Every research project starts the same way. You have a question, and between you and an answer sit a few hundred papers you haven't read. Finding the relevant ones, reading each, and noticing what nobody has tried yet is mechanical work — right up until the moment it isn't. Most tools that promise to help only kick in after you've already gathered the papers. Thessori starts one step earlier. You give it a research question, and it hands back a literature review you could actually put in front of someone.
I built it for the Qwen Cloud Hackathon Series, specifically competing in the Autopilot Agent track. The pitch is short. You choose which Qwen model to start with, Plus or Max (latest versions), and then type one or more research questions. The agent searches arXiv and Semantic Scholar in parallel and has Qwen rank what it finds, then stops and shows you its picks so you can throw out the ones that don't belong. After that it pulls down the actual PDFs, reads them, writes a structured summary of each, works out the gaps across the whole set, and assembles everything into a review you can export as Markdown, LaTeX, or PDF. When it's done, you can sit and ask it questions about what it just wrote or tell it to go chase a thread it found.
The interesting part, it turned out, was almost never the model itself. Qwen did exactly what it was told, but the scaffolding required to make it reliable.
What it actually does
A run has two halves with a person in the middle.
In the first half you submit your questions. Before it searches anything, Qwen quietly rewrites what you typed into three sharper academic queries "attention layers from google" becomes "transformer self-attention mechanism," "scaled dot-product attention," and so on. This is optional; there's a checkbox, and if you turn it off, your wording goes through untouched. Either way, I keep your original phrasing and show you exactly what it expanded into, because silently searching for something other than what the user asked is the kind of thing that feels like a bug even when it's working.

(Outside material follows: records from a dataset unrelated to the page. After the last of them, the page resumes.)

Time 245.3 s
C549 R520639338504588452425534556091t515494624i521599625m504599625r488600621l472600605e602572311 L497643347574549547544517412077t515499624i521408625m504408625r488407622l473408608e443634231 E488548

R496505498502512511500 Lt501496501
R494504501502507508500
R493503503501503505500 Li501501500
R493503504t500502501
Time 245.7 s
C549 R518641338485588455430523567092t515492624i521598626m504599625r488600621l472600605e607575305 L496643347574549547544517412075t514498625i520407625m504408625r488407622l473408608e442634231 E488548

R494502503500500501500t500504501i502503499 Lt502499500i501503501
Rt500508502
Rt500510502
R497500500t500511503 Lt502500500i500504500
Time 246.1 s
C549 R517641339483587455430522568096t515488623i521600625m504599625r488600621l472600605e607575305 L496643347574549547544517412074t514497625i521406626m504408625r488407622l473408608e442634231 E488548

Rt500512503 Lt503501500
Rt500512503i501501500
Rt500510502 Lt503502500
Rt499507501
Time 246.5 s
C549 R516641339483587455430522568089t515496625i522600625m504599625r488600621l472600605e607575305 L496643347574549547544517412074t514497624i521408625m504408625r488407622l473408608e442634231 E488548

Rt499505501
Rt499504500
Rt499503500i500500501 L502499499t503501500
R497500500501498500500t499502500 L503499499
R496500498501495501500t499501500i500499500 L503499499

For each query the agent fires an arXiv request and a Semantic Scholar request at the same time, merges everything, and drops duplicates by title. Those titles go to Qwen with one instruction: here are the papers, here are the queries, give me back the indices of the ten most relevant. The model returns something like [3, 0, 7, 12, ...] and the agent slices the list down to those ten.
Then it stops.
This is the part I cared most about getting right. A lot of "autonomous" agents are autonomous in the sense that they decide everything for you and you find out what they chose afterward. For a literature review that's the wrong shape. The ranking model is good but not psychic it'll occasionally rank a paper highly because the title overlaps with your query while the actual paper is about something else. So the agent puts its ten picks on screen as a checklist, every box ticked, and waits. You untick the ones that don't belong and hit generate. While it works, a row of checkpoints across the top fills in left to right fetch, review, summarize, gaps, and report with the live status underneath ("Downloading PDF 2 of 5…"), so you're never staring at a frozen spinner wondering if it died.
The second half runs on whatever survived. Here's where I spent real effort, and it doesn't show up in a screenshot: for each approved paper the agent doesn't summarize the abstract. It downloads the paper's PDF from arXiv, pulls the text out, and summarizes the actual body. Abstracts are marketing. They oversell the contribution and they bury the limitations, because the limitations are the part the authors least want you to read. The paper itself is more honest. So Thessori reads up to the first twenty-five pages, and when a paper is long it keeps a big chunk of the front intro, method and a slice of the back results and conclusion and the limitations the abstract skipped rather than chopping at a character count and losing the ending. Each paper comes back as four short labeled sections: contribution, method, findings, and limitations.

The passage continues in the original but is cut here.